Competing interests: CMW has received travel expenses from Oxford Nanopore Technologies. All other authors declare no competing financial interests. Ethical approval: For patients recruited in Leeds and in collaborating sites throughout the UK, informed written consent was obtained using a protocol that followed the precepts of the Declaration of Helsinki and was approved by the Leeds East Research Ethics Committee (Project reference 17/YH/0032). The 100,000 Genomes Project is covered by REC reference approval 14/EE/1112.

Figures

Fig. 1
Fig. 1. Clinical images from a member of the original RP9-linkedfamily.

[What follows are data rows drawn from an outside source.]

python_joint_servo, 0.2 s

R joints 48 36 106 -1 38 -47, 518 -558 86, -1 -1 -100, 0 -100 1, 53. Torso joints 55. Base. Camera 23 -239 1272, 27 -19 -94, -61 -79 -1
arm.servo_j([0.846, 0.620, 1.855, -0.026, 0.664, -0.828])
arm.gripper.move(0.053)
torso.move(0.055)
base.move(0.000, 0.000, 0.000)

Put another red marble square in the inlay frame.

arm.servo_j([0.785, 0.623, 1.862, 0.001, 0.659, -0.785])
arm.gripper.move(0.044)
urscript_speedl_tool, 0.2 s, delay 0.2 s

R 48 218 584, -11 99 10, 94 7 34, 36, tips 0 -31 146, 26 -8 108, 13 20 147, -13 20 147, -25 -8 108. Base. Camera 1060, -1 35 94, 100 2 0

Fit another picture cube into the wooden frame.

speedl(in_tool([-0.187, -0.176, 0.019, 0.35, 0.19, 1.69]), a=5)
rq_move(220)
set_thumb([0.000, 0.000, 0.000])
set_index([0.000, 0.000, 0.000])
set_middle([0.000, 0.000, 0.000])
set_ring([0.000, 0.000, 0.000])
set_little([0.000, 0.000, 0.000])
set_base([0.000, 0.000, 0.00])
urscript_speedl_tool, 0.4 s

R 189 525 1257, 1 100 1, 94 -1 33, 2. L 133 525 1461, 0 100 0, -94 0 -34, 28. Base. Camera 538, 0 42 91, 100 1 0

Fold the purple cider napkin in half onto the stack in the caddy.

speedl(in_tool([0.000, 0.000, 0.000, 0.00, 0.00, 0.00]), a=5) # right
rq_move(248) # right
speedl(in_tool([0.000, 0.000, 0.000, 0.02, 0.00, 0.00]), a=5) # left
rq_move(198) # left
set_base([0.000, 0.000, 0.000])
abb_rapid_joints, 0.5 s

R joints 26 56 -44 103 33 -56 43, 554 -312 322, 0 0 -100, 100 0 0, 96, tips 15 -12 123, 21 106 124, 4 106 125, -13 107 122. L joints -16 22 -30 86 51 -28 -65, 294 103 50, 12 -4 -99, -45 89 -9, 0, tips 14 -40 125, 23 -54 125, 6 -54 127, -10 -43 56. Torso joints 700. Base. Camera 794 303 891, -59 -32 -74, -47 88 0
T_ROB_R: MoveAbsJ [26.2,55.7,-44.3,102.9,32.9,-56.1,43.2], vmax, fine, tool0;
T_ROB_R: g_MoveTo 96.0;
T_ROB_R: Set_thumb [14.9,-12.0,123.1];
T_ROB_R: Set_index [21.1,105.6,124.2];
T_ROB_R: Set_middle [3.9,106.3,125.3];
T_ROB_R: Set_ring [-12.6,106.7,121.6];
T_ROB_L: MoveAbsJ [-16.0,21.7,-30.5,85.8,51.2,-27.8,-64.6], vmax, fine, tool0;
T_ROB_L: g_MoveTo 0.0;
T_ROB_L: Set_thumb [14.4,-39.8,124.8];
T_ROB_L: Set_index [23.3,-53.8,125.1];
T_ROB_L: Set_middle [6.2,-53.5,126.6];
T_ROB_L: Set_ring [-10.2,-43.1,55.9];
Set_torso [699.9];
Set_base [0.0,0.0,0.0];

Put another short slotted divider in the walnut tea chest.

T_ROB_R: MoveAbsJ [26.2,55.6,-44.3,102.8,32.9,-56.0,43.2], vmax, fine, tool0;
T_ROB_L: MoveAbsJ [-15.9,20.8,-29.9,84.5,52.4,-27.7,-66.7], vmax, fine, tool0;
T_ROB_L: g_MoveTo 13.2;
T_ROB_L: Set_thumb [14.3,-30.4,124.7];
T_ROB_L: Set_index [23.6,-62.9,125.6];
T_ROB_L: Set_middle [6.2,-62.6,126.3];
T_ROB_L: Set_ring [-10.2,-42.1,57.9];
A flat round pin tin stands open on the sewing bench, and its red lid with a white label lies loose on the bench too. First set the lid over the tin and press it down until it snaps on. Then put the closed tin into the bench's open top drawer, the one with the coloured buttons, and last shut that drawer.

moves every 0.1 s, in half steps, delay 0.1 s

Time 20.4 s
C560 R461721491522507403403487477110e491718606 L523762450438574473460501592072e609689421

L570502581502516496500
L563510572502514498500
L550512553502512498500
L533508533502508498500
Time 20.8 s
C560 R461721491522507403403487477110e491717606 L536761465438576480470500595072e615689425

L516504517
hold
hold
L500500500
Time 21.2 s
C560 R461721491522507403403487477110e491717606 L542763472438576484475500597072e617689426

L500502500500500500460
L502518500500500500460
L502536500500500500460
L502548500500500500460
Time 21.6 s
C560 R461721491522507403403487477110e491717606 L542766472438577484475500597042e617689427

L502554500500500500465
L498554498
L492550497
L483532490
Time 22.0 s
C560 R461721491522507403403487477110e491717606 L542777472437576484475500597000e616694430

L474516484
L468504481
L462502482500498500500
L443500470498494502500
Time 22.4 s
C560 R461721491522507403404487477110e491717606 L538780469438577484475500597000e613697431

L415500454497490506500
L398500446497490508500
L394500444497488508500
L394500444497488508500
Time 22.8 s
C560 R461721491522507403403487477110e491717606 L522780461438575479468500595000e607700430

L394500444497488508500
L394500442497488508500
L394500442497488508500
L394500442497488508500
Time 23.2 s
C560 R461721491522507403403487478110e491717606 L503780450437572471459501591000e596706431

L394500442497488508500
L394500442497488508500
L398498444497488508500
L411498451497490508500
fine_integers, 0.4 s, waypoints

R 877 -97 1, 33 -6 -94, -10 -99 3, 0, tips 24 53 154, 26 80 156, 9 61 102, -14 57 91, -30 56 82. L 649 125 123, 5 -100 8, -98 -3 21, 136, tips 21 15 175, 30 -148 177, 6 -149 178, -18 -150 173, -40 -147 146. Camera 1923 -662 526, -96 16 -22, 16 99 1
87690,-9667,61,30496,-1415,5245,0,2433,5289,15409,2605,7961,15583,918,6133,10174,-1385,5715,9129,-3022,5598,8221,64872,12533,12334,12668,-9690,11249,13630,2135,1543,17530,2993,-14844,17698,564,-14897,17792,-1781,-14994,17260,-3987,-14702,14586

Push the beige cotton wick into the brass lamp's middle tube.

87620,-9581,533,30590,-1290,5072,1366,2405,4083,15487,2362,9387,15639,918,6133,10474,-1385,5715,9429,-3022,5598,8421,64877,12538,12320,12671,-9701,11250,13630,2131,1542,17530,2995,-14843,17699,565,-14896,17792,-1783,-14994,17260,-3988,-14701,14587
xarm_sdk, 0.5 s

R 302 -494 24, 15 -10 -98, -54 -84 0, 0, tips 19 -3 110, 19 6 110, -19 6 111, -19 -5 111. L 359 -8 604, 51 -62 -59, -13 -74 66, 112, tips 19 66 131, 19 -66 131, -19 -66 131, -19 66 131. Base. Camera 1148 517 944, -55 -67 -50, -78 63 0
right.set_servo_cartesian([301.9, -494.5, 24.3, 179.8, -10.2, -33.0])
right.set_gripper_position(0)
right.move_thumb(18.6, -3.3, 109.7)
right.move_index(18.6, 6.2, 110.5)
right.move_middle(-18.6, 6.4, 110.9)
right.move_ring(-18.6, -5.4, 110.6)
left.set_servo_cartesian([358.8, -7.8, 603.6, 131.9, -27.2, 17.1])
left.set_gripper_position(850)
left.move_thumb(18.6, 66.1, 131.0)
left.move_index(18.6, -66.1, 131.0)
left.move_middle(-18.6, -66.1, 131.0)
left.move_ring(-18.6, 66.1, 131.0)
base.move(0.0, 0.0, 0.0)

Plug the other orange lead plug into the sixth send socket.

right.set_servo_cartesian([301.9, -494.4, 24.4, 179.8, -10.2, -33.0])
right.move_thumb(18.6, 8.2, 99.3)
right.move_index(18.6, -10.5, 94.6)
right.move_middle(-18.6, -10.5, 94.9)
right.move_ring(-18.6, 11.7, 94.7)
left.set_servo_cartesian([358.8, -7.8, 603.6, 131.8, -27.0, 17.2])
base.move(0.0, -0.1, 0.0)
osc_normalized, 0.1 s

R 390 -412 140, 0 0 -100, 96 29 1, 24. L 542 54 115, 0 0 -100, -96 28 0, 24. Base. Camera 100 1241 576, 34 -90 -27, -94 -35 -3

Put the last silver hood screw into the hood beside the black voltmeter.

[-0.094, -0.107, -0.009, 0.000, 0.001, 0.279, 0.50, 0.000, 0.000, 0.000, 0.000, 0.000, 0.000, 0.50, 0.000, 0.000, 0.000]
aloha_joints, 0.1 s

Ultrawide field pseudocolour fundus images, autofluorescence and OCT imaging in an affected individual in the mid-twenties, showing typical RP with retained retinal structure at the central macula, delineated by hyper-autofluorescent rings of Robson and a retained ellipsoid line (OCT). Outer-retinal degeneration has occurred anteriorly. RP was diagnosed in second decade, and the patient is night blind and unable to drive due to field loss, but has retained central vision. This is similar to RP seen in other forms of splicing factor RP.
Fig. 2
Fig. 2. Comparative alignments between RP9 and RP9P for a region centred upon the c.410A>T; p.(H137L) variant.
A DNA sequence comparative alignment between RP9 and RP9P for a region centred upon the c.410A>T; p.(H137L) variant, which is highlighted in cyan. Non-matching nucleotides are shaded. B IGV views of short read genome sequence from individuals RP9-289 and 296 at the RP9 and RP9P regions, showing the T>A (forward strand, with the gene encoded on the reverse strand) change is present in RP9 and not in RP9P.
Fig. 3
Fig. 3. Long-read sequencing amplification products visualised using IGV.
Haplotypes for four samples were created following the selection of reads that correspond to the T or A nucleotide at genomic position chr7:33096550. Variants defined by haplotype chr7: chr7:33096550 A are in linkage disequilibrium with the mutant allele. The upper two panels show the location of reads for each haplotype within a ~500 kb interval of the RP9 locus, with a representation of the genes in the region shown between the two haplotype views; these data confirm that all reads map to RP9 and not the pseudogene (RP9P). The lower panel magnifies the sequenced region; the upper of these show the conserved haplotype associated with the variant chr7:g.33096550A nucleotide, which is shared by all four cases analysed. The lower panel shows the varying haplotypes on the other, non-disease-associated allele. The genomic architecture of RP9 is displayed between the two haplotype panels.
Fig. 4
Fig. 4. AlphaFold (upper panel) and AlphaMissense (lower panel) analysis of the RP9 protein.
The sites of the c.410A>T; p.(H137L) and c.509A>G; p.(D170G) variants are denoted by arrows.